Inspection of the UBE2G2:G2BR^AUP1 interface reveals several contact residues that are likely responsible for their high-affinity binding. Specifically, five positively charged or polar residues of the G2BR^AUP1—R382, Q383, K390, R398, and R400—form salt bridges or hydrogen bonds with negatively charged or polar groups on UBE2G2 (Fig 4B and 4C). We first generated alanine mutations on these G2BR^AUP1 residues to neutralize positively charged side chains and assessed their effects on UBE2G2 binding and activity in cells by GST pulldown and CHX chase, respectively. Beginning at the N-terminal end of the G2BR^AUP1 helix, the R382A/Q383A mutation (2A) was unable to disrupt UBE2G2 binding (Fig 6A). Charge reversal of these residues (R382E/R383E, or 2E) also failed to disrupt UBE2G2 binding. Mutation of all five of the positively charged or polar G2BR^AUP1 residues to glutamate (5E), however, led to a loss of detectable UBE2G2 binding. Consistent with the importance of binding to UBE2G2, expression of a full-length AUP1 bearing the 2E mutation restored degradation of NHK in the AUP1 KO cells, to a degree comparable to WT AUP1 (Fig 6B). By contrast, expression of the AUP1 5E mutant failed to restore NHK degradation in these cells. These results support a requirement for UBE2G2 binding in AUP1 function in cells.

Fig 6. Disruption of UBE2G2:G2BR^AUP1 interaction abrogates AUP1 function in cells.

(A) GST or indicated GST-AUP1 fusions (aa 292 to 410, expression shown in Coomassie-stained gel) were immobilized on glutathione beads and binding to ³⁵S-UBE2G2 was assessed as in Fig 3A. Mutations include 2A (R382A/Q383A), 2E (R382E/Q383E), and 5E (R382E/Q383E/K390E/R398E/R400E). (B) AUP1 KO cells were transfected with NHK-HA and forms of full-length AUP1-FLAG with the indicated point mutations from (A) and NHK degradation assessed by CHX chase. (C) Binding assay performed as in (A) with AUP1 mutants predicted to disrupt hydrophobic interactions with UBE2G2. (D) Cellular assay performed as in (B) with AUP1-FLAG mutants that disrupt interactions with UBE2G2 in vitro in (C).
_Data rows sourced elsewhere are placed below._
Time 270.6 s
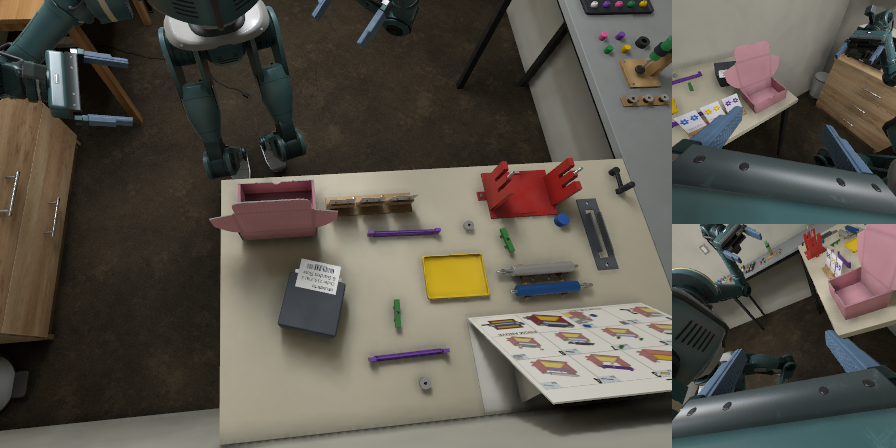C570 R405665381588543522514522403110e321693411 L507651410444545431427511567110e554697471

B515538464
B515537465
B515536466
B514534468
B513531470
The data underlying this figure can be found in S1 Data. aa, amino acid; AUP1, ancient ubiquitous protein 1; CHX, cycloheximide; G2BR, UBE2G2 Binding Region; KO, knockout; WT, wild type.
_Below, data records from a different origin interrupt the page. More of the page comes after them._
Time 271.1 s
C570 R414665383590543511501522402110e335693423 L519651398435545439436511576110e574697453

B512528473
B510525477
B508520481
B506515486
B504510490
As mentioned, the pattern of hydrophobic interactions in the UBE2G2:G2BR^AUP1 and UBE2G2:G2BR^gp78 complexes are highly similar (Fig 4C), suggesting that the van der Waals forces resulting from a perfect landscape match of the 2 molecules is also required for the stabilization of the complex. To test this hypothesis, we mutated the G2BR^AUP1 residues L386, Y394, and A397 to aspartate to disrupt this hydrophobic landscape and assessed effects on in vitro binding of UBE2G2. While the Y394D mutation alone reduced binding, mutation of L386 and Y394 together eliminated detectable binding to UBE2G2 (Fig 6C). Binding was similarly lost with a single point mutation, A397D, which makes multiple hydrophobic contacts with UBE2G2 (Fig 4C). Consistent with the in vitro binding results, reexpression of AUP1 harboring either the L386D/Y394D or A397D mutations failed to restore NHK degradation in cells lacking AUP1, confirming the functional importance of these residues (Fig 6D). Taken together, our mutational analysis demonstrates that the high-affinity binding between G2BR^AUP1 and UBE2G2, driven by both electrostatic and hydrophobic interactions, is critical for the function of AUP1 in ERAD.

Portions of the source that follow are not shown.